Au milieu de son raisonnement, Paul s'arrête pour répondre à une question : n'est-il pas injuste que Dieu choisisse certaines personnes pour recevoir ses promesses et pas d'autres ? À cette question, Paul répond : « Absolument pas ! » Ce qui serait injuste, ce serait de fonder l'entrée dans le royaume de Dieu sur autre chose que le choix de Dieu. Si le fait de recevoir les promesses de Dieu reposait sur quoi que ce soit d'autre que son choix, qu'il s'agisse de la capacité morale humaine ou de l'ascendance ethnique, cela signifierait immédiatement que certains en seraient exclus (Romains 9.14-16). Quand Dieu choisit, il n'est pas injuste ; il est miséricordieux. C'est seulement par son choix miséricordieux que des païens non-Juifs, des Juifs religieux et tous ceux qui se situent entre les deux peuvent recevoir les promesses de Dieu et vivre avec lui pour toujours.
Paul démontre ce point à partir de l'histoire d'Israël. Dieu a choisi de délivrer le peuple d'Israël de l'esclavage en Égypte, et en choisissant Israël, il n'a pas choisi l'Égypte. Au contraire, il a endurci le Pharaon d'Égypte contre l'idée de la liberté d'Israël (Romains 9.17). Bien que le Pharaon ait vu Dieu détruire peu à peu son royaume, il a refusé de libérer le peuple de Dieu. Mais nous apprenons dans le livre de Josué que le choix de Dieu en Égypte a conduit des non-Juifs partout dans le monde à se confier en Dieu et à rejoindre son royaume (Josué 2.8-11 ; 9.3-21).
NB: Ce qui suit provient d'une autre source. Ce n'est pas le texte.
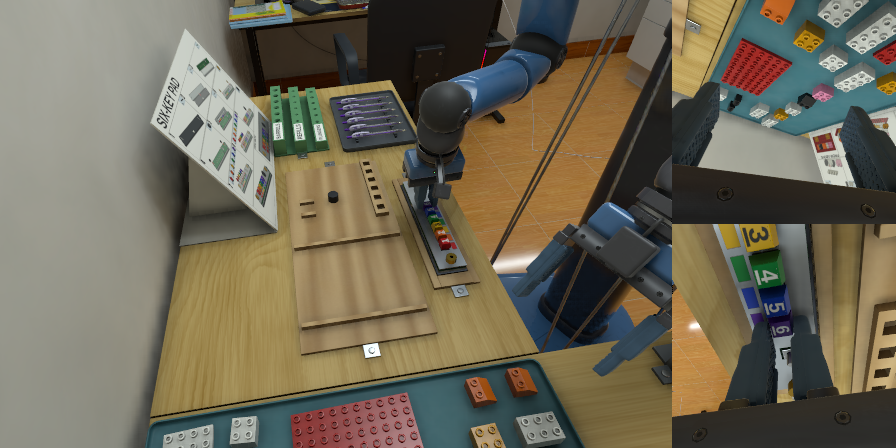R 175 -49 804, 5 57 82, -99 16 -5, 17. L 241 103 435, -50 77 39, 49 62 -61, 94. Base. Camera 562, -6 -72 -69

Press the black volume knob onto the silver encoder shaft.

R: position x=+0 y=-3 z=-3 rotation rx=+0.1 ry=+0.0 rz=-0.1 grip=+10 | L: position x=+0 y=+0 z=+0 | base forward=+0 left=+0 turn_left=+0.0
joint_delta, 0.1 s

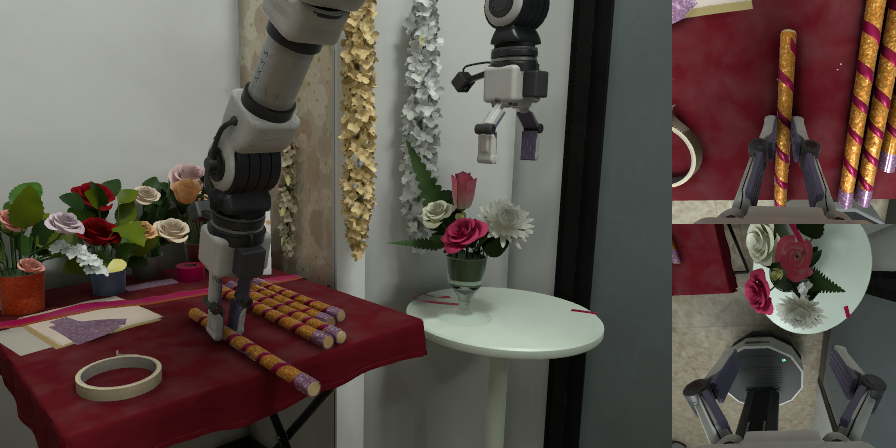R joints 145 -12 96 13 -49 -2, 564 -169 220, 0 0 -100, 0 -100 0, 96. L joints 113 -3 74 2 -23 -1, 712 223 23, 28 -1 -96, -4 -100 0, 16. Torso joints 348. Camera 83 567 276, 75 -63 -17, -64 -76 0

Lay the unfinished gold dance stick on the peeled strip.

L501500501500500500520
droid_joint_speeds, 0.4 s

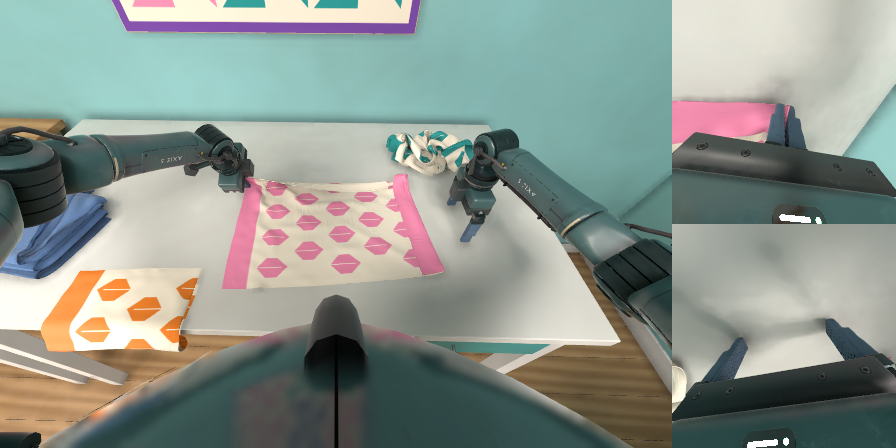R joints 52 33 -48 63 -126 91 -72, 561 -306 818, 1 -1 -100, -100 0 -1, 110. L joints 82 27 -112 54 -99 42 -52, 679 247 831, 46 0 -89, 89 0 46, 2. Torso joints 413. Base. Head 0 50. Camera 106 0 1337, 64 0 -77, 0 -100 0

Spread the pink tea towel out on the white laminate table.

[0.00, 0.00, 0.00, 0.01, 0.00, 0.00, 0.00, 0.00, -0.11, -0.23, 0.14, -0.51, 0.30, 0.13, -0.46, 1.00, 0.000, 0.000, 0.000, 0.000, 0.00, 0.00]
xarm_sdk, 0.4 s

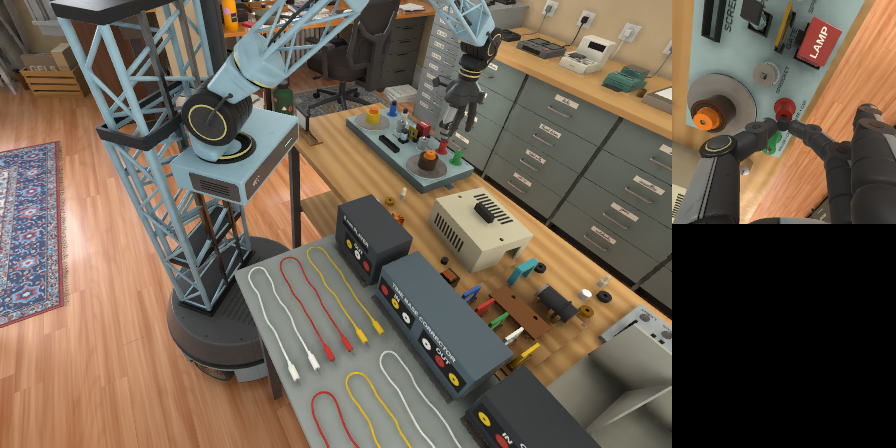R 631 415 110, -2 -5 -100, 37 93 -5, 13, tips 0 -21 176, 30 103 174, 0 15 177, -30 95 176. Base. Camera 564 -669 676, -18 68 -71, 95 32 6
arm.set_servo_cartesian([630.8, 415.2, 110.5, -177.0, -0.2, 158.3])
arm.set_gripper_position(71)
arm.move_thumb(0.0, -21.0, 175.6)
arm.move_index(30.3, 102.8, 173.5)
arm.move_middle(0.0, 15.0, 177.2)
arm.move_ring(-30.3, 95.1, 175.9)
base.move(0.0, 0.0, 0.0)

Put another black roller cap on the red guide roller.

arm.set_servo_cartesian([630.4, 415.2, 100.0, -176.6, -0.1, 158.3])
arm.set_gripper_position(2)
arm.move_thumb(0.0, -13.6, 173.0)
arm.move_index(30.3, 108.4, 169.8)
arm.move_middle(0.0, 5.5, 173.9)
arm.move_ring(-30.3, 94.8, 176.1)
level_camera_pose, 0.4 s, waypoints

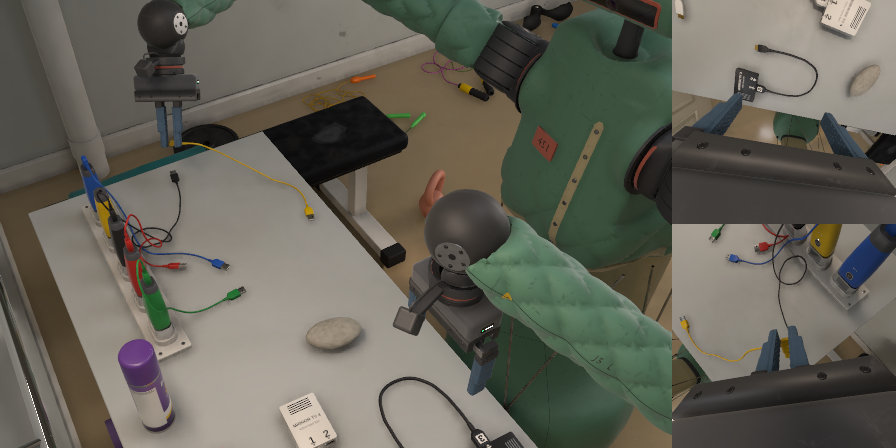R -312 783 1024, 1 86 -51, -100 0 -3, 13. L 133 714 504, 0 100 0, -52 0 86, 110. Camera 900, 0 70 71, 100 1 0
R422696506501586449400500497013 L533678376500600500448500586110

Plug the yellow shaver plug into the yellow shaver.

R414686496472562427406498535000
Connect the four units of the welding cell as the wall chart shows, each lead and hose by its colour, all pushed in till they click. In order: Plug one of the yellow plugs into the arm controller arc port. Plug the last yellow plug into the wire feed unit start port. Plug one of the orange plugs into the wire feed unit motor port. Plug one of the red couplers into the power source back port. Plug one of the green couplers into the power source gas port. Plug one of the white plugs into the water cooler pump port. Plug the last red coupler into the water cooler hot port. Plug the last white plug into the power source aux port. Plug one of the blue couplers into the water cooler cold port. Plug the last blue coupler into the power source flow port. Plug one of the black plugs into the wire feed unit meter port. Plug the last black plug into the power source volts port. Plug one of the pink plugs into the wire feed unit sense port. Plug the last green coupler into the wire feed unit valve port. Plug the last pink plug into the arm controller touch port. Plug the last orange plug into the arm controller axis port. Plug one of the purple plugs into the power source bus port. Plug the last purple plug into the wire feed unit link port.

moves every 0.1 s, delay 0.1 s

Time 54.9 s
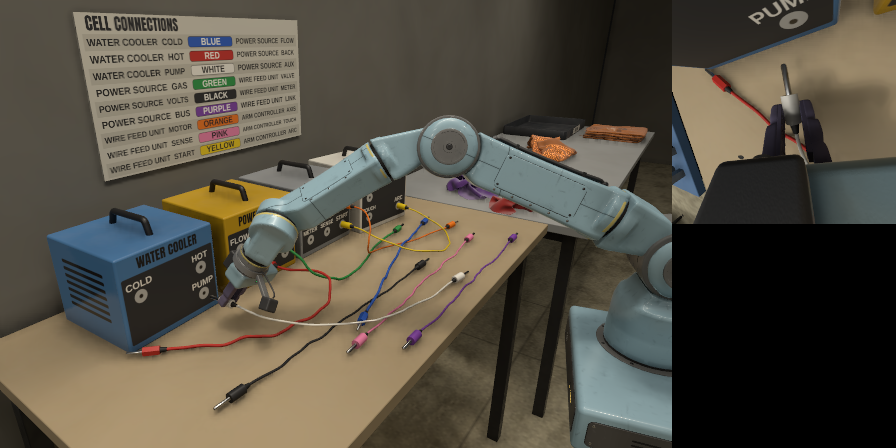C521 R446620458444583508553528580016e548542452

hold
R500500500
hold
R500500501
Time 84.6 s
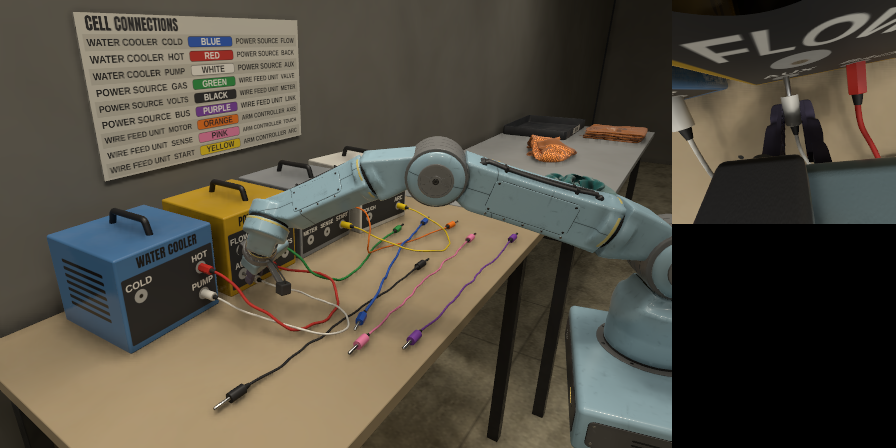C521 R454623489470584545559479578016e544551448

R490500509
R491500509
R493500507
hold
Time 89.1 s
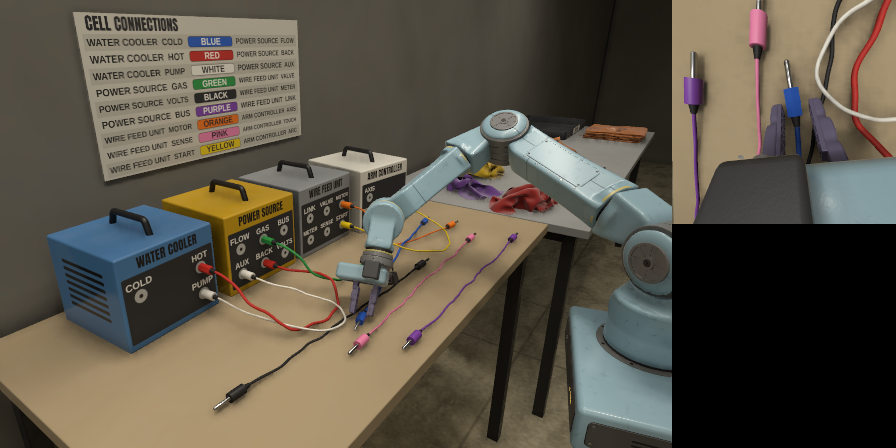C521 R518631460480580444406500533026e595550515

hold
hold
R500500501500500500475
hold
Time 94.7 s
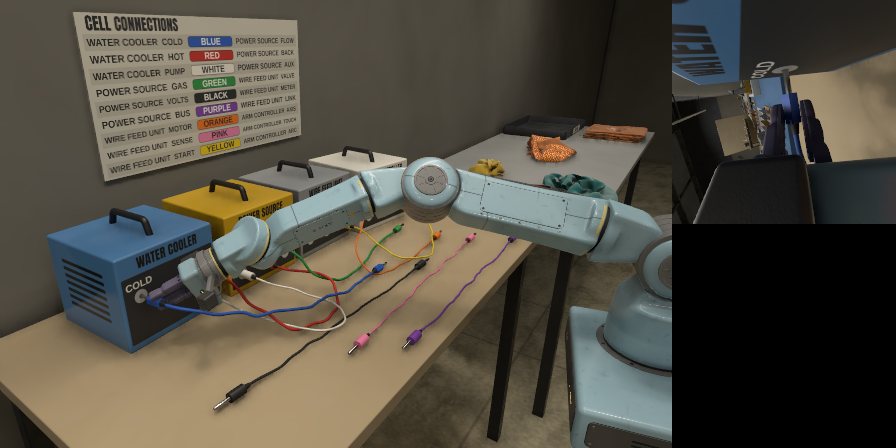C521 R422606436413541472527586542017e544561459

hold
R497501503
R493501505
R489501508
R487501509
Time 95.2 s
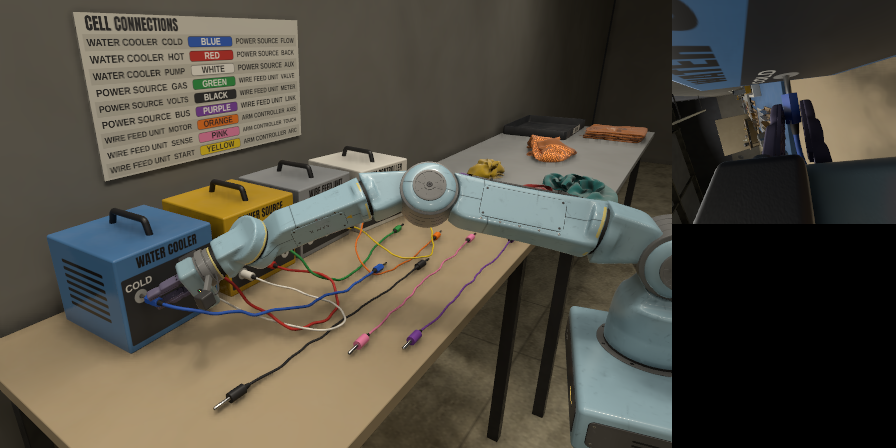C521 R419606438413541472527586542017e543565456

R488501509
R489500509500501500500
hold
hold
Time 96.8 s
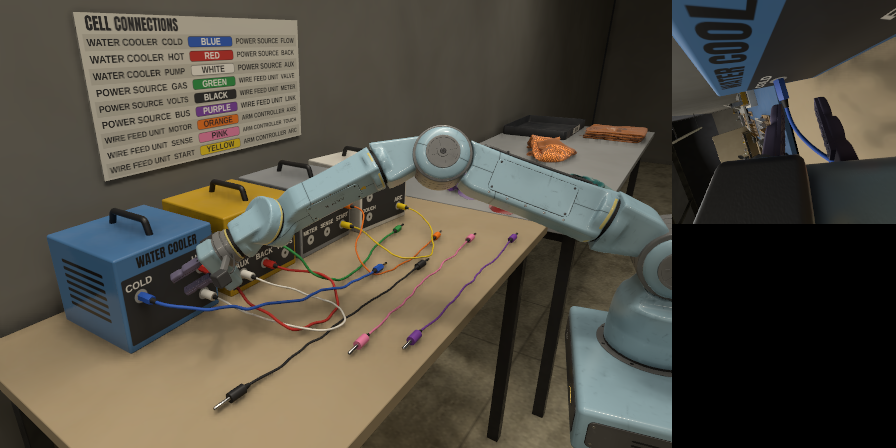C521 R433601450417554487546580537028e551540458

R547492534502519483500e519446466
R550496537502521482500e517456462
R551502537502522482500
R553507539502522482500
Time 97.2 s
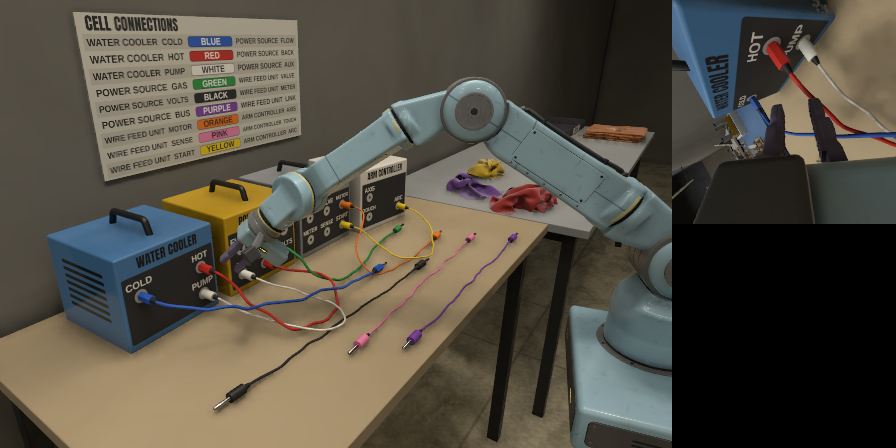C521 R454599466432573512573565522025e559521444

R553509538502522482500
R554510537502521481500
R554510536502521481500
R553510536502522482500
Ailleurs, Paul souligne que le cœur endurci du Pharaon illustre comment un choix de Dieu apparemment injuste peut devenir une miséricorde mondiale (Romains 10.18 ; Exode 9.16). La raison pour laquelle Dieu n'a pas choisi le Pharaon, c'était pour pouvoir avoir compassion du monde. Bien que cela semble contre-intuitif, le choix actuel des Non-Juifs par Dieu est la manière dont il tiendra ses promesses de la Bible hébraïque. Tout comme Dieu a autrefois choisi Israël et n'a pas choisi le Pharaon, ce qui a amené le monde à reconnaître la puissance de Dieu, Dieu a choisi les Non-Juifs afin que sa miséricorde puisse être répandue encore plus librement sur les Juifs.
Paul dit que nous ne pouvons pas connaître de façon exhaustive la pensée de Dieu ni les raisons pour lesquelles il prend les décisions qu'il prend (Romains 9.19-21). Paul suggère que nous ne devrions pas chercher des réponses que nous ne comprendrions pas même si Dieu nous les donnait. Nous devrions plutôt considérer avec humilité la patience et la bonté de Dieu envers des personnes (juives ou non) qui le haïssent depuis longtemps (Romains 9.22-23). Il supporte leur haine afin que, par sa patience, davantage de personnes entendent parler de sa puissance et reçoivent sa miséricorde. Comme Paul l'a dit ailleurs, l'amour patient de Dieu envers son peuple est démontré le plus clairement par Jésus. Il est mort non pour des gens bons, mais pour ceux qui haïssent Dieu et pour ses ennemis (Romains 5.10). Ainsi, même si nous n'avons pas toutes les réponses, nous connaissons le cœur de Dieu qui veut inclure tous les hommes dans sa famille, manifesté dans le sacrifice coûteux du fils juif choisi de Dieu, Jésus. En lui, tous les hommes deviennent fils et filles de Dieu et reçoivent accès à toutes les promesses de Dieu.
Voyez par vous-même
Je prie que le Saint Esprit ouvre vos yeux pour voir le Dieu qui désire faire miséricorde à tous les hommes. Et puissiez-vous voir que Jésus nous montre le cœur de Dieu, qui veut faire de tous les hommes des membres de sa famille.